Ook een docent deed mee met het pesten. Ik weet nog goed dat iedereen moest werken in een map. Hij zag hoe lelijk ik schreef, pakte mijn map en hield deze omhoog voor de hele klas. Toen zei hij heel hard: “Ja zo moet je het dus niet doen.” Op dat moment wist ik me geen raad. Ik wilde naar huis rennen en gewoon nooit meer terugkomen en ik wilde hem echt neerslaan. Zelfs de pestkoppen kwamen op dat moment voor mij op. Ik ben nog steeds zo boos op die man. Toen wist hij niet dat ik autisme heb, maar dat hoorde hij gewoon niet te doen want iedereen heeft wel iets waar hij niet goed in is.
Toen ik van het VMBO kwam, was ik emotioneel helemaal kapot. Op het MBO heb ik besloten om voor de zekerheid bij de coole jongens te gaat zitten en het zelfde te doen als zij, bijvoorbeeld een grote mond geven aan docenten. Later zag ik pas in dat het niet zo werkt.

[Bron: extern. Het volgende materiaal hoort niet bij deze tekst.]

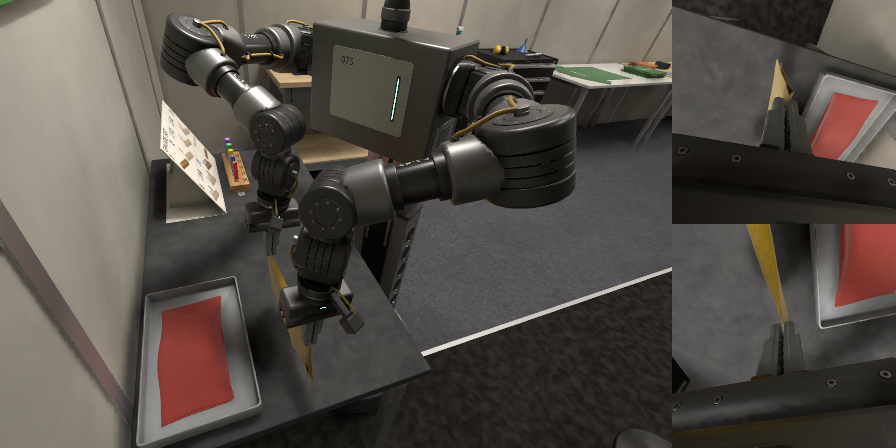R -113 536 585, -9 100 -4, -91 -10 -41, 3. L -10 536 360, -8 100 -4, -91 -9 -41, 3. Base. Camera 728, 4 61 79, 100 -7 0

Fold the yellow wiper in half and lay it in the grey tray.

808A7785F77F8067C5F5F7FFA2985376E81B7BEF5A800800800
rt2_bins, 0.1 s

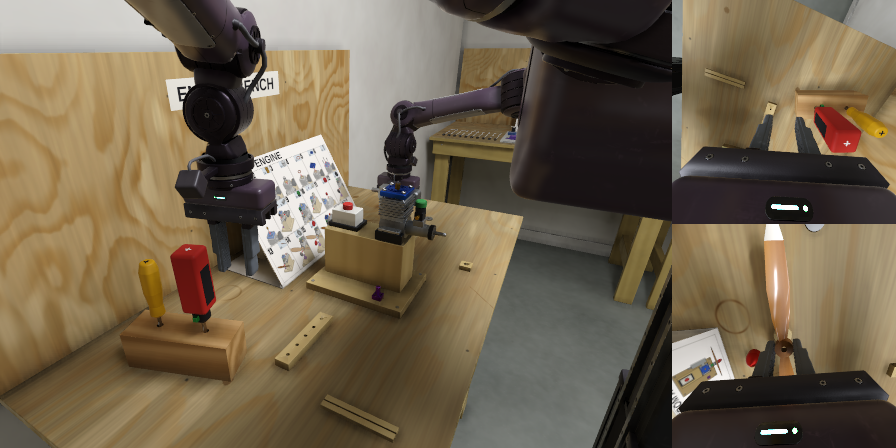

Deze vriendengroep op het MBO, was de eerste groep waar ik bij hoorde. In het begin was het heel gezellig en gingen we kaarten in de pauze. Later werd het steeds minder leuk, want we deden domme dingen. Ik nam vaak de schuld op mij van dingen die ik niet gedaan had en hierdoor kwam ik dan in de problemen. Deze jongens snapten niet wat het inhoudt om autistisch te zijn. Ik moest mij anders voordoen dan ik ben. Daarom ben ik ook niet graag in een vriendengroep. Het is beter voor mij om alleen te zijn. Gelukkig heb ik wel nieuwe mensen ontmoet via een computerspel. Dit zijn mensen waar ik mezelf bij kan zijn. Ze weten dat ik autisme heb maar ze accepteren mij gewoon zoals ik ben.
Mijn toekomst
Vanaf januari ga ik de opleiding ICT op niveau 3 doen. Ik ga stage lopen in een computerzaak bij ons in de buurt. Ik kies er voor om door te gaan met school ondanks dat ik het een beetje zat ben om altijd in het lokaal te zitten en heel erg goed op te letten, want dat is allemaal zo lastig voor mij. Ik vind het leuker om in de praktijk te werken.
Mijn droom is om fotograaf te worden. Ik wil dan de wereld verkennen en foto’s maken op Hawaii of in Japan. Dit wil ik omdat ik vanwege mijn autisme beter alleen kan werken. Met veel collega’s samen werken lukt mij gewoon niet.
Voorlopig wil ik nog geen kinderen. Zover ik nu weet, ben ik hetero seksueel. Ik heb ook een fase gehad dat ik dacht dat ik biseksueel was. Daar ben ik een tijd erg mee bezig geweest maar voor mij maakt het niet uit of ik mannen of vrouwen leuk vind. Toen ik dit tegen andere mensen zei, werd ik niet anders behandeld en daar ben ik heel erg blij mee.
Mijn boodschap
Je moet niet bang zijn om een andere mening te hebben. Je hoeft je niet voor anderen te veranderen. Je bent namelijk jezelf.